MySQL NOT IN() Range List failures

EricMartello

Senior member
Apr 17, 2003
910
0
0
Does anyone know of a way to exclude rows from a query if they are already in the table? I am using something like this:

SELECT rowID FROM table1 WHERE rowID NOT IN(SELECT row2ID FROM table2)

The amount of IDs returned in the subselect are in the millions, and as far as I can see using IN() or NOT IN() is definitely a recipe for failure.

Apparently, it has been around for a while:
http://bugs.mysql.com/bug.php?id=15872

The thing is, I need to exclude the rows before adding new ones do the DB so is there a way to do it in a single query? Alternately, is there a way to INSERT records while having insert ignore IDs that are already there WITHOUT throwing an error? I dunno...I gotta think of something and it needs to work quickly.

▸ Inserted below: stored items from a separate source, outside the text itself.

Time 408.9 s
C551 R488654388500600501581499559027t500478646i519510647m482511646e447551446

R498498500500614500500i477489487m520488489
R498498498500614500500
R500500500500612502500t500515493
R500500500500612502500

My second choice would be to remove the NOT IN subselect, and do the subselect first as a standalone query. At that point I would put the IDs returned into an array and just that array to exclude the new entries based on their IDs already being in the array. The drawback here is that I would need to loop through every row one-by-one to test if they are already in the array. Not an optimal solution...any ideas are welcome. :)
 

KLin

Lifer
Feb 29, 2000
30,213
562
126
Is the row2id a primary key or foreign key in table2?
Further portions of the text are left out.